Molecular and mechanistic basis for spatiotemporal organization of polar flagella

极鞭毛时空组织的分子和机制基础

• 批准号: 495924434
• 负责人: Professor Dr. Gert Bange
• 金额: --
• 依托单位: Institut für Mikrobiologie und Molekularbiologie
• 依托单位国家: 德国
• 项目类别: Research Grants
• 资助国家: 德国
• 项目状态: 未结题
• 来源: https://gepris.dfg.de/gepris/projekt/495924434?language=en
• 关键词: Molecular; mechanistic; basis; spatiotemporal; organization

Many bacteria are motile by flagella, which provides them with a significant advantage in environmental proliferation. Flagella are proteinaceous fibers rotated by intricate sophisticated nanomachines, which allow bacteria to move in accordance with chemical gradients. It has long been established that place and number of flagella (flagellation pattern) vary among the species. There are two basic flagellation patterns existing: either one or more filaments emerge at one both cell poles or they occur at lateral positions away from the cell pole. The number of flagella, flagellar localization pattern and flagellar activity in a huge number of bacterial species is regulated in a spatiotemporal fashion by two interacting proteins, the SRP-type GTPase FlhF and the MinD-like ATPase FlhG. The mechanism by which the two proteins act are still mostly elusive. In this study, we will combine the complementary expertises of the two participating groups to further investigate how FlhF and FlhG establish the very common monopolar flagellation pattern using our well-developed model species Shewanella putrefaciens. More specifically, we will further determine how FlhG links flagella assembly with transcriptional control of the corresponding building blocks, and how timely flagella synthesis is regulated. Furthermore, we will investigate how FlhF directs the nascent flagellar structure to the designated cell pole, and how direct interaction between FlhF and FlhG is spatiotemporally controlled. We expect that the approaches will enable to generate the first comprehensive model of an FlhF/FlhG-mediated mechanism in bacteria and to give insights into how the two proteins may function to establish other, different flagellar patterns.

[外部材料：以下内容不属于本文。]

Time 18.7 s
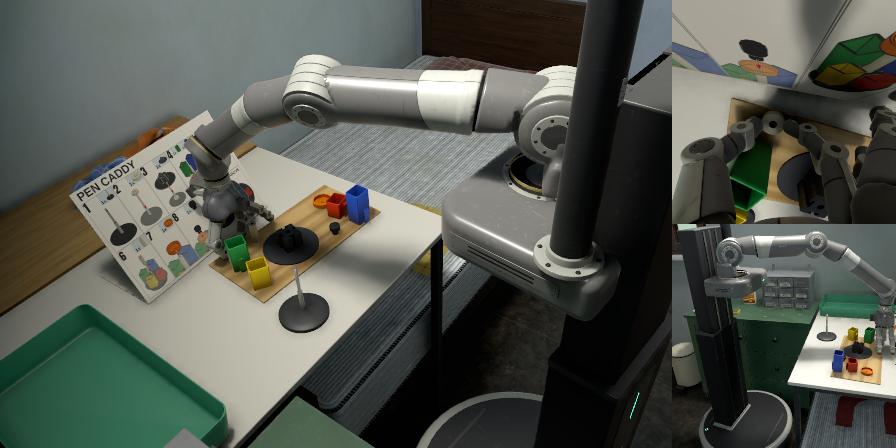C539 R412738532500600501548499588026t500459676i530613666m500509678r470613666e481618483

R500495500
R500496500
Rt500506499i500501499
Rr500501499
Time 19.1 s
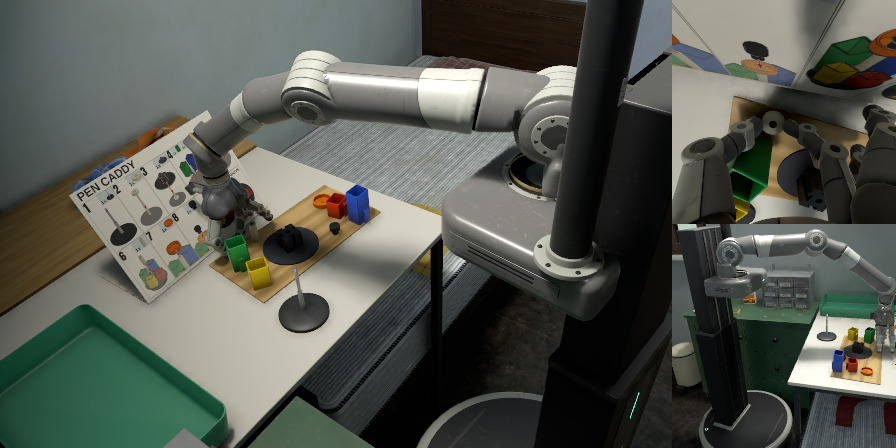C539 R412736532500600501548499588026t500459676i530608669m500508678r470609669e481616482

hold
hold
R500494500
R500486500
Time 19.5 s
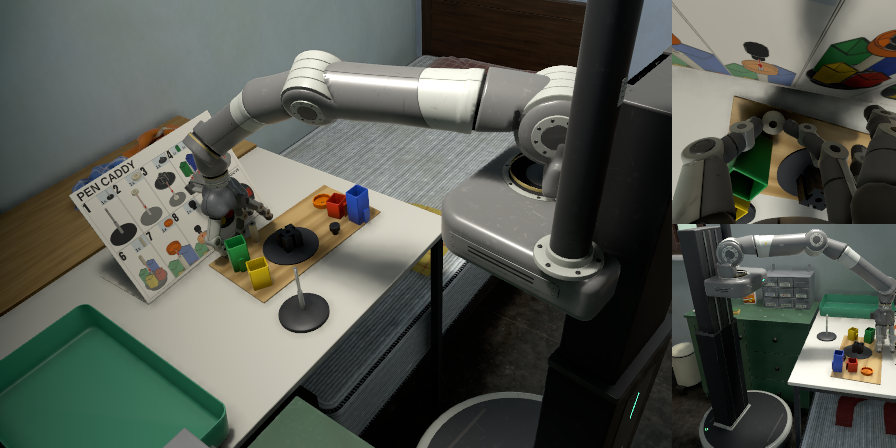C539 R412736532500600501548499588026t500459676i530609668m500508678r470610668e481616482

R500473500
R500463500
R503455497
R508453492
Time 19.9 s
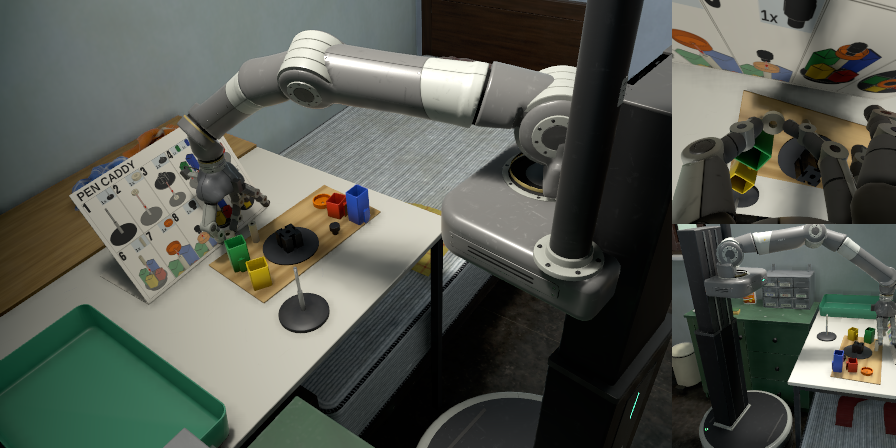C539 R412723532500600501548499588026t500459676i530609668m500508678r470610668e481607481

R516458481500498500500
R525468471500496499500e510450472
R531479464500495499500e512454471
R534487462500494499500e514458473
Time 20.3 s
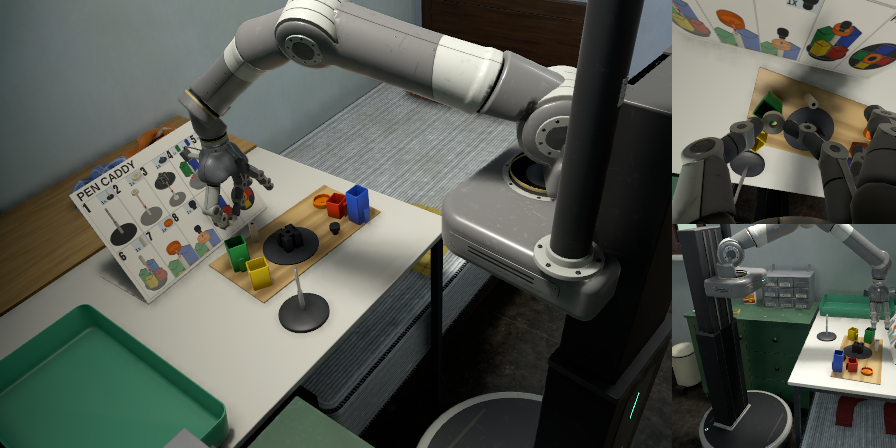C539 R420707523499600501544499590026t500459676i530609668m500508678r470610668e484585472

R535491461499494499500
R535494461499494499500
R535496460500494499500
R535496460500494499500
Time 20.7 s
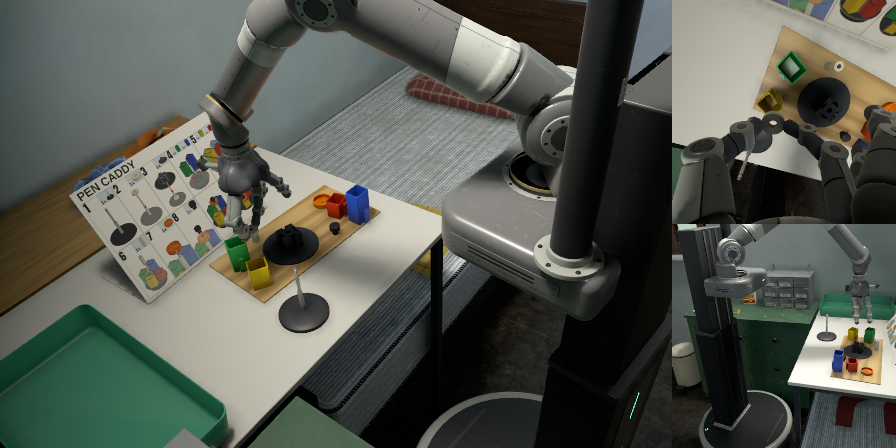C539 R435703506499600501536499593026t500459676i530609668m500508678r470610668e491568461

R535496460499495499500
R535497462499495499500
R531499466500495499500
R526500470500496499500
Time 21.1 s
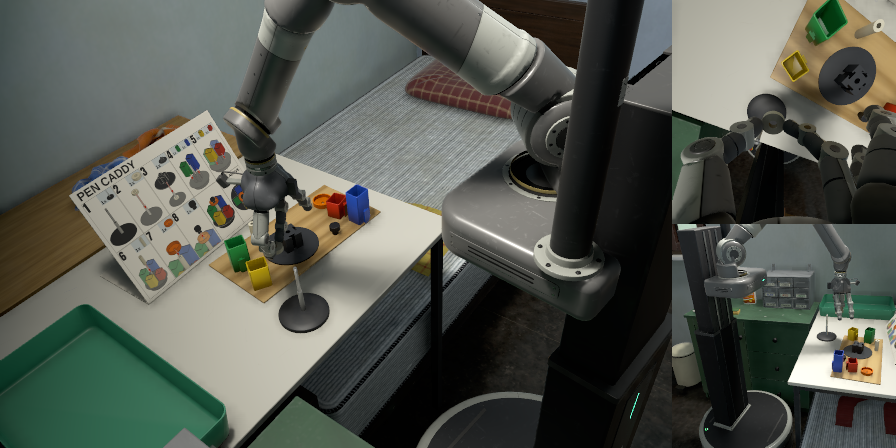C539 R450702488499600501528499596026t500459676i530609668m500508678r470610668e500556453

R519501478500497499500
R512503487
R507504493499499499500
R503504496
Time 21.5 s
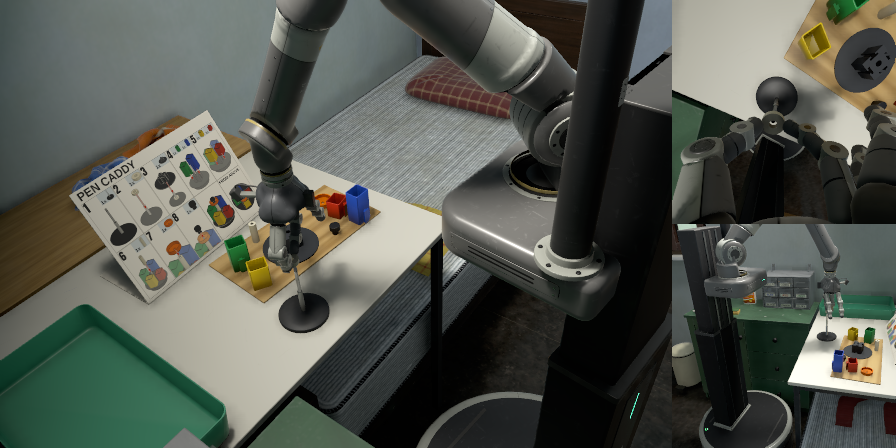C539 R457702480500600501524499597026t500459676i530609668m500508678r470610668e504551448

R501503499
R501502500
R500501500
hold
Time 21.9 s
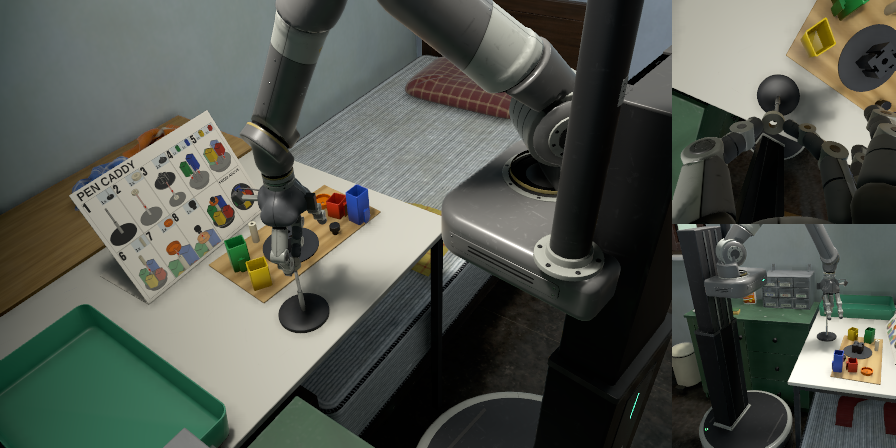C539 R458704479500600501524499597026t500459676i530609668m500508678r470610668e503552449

许多细菌通过鞭毛运动，这为它们在环境增殖中提供了显著的优势。鞭毛是由复杂的纳米机器旋转的蛋白质纤维，它允许细菌按照化学梯度移动。长期以来，人们一直认为鞭毛的位置和数量（鞭毛模式）在物种之间存在差异。有两种基本的鞭毛模式存在：一个或多个丝状体出现在细胞的一个或两个极或它们发生在侧的位置远离细胞极。鞭毛的数量，鞭毛定位模式和鞭毛活性在大量的细菌物种中以时空的方式由两个相互作用的蛋白质，SRP型GTATPFlhF和MinD样ATP酶FlhG调节。这两种蛋白质的作用机制仍然难以捉摸。在这项研究中，我们将联合收割机的互补专业知识的两个参与小组，进一步研究如何FlhF和FlhG建立非常常见的单极鞭毛模式，使用我们发达的模式物种希瓦氏菌腐败。更具体地说，我们将进一步确定如何FlhG链接鞭毛组装与转录控制相应的积木，以及如何及时鞭毛合成的调节。此外，我们将研究如何FlhF指导新生鞭毛结构的指定细胞极，以及如何FlhF和FlhG之间的直接相互作用是时空控制。我们预计，这些方法将能够生成FlhF/FlhG介导的细菌机制的第一个全面的模型，并深入了解这两种蛋白质如何发挥作用，以建立其他不同的鞭毛模式。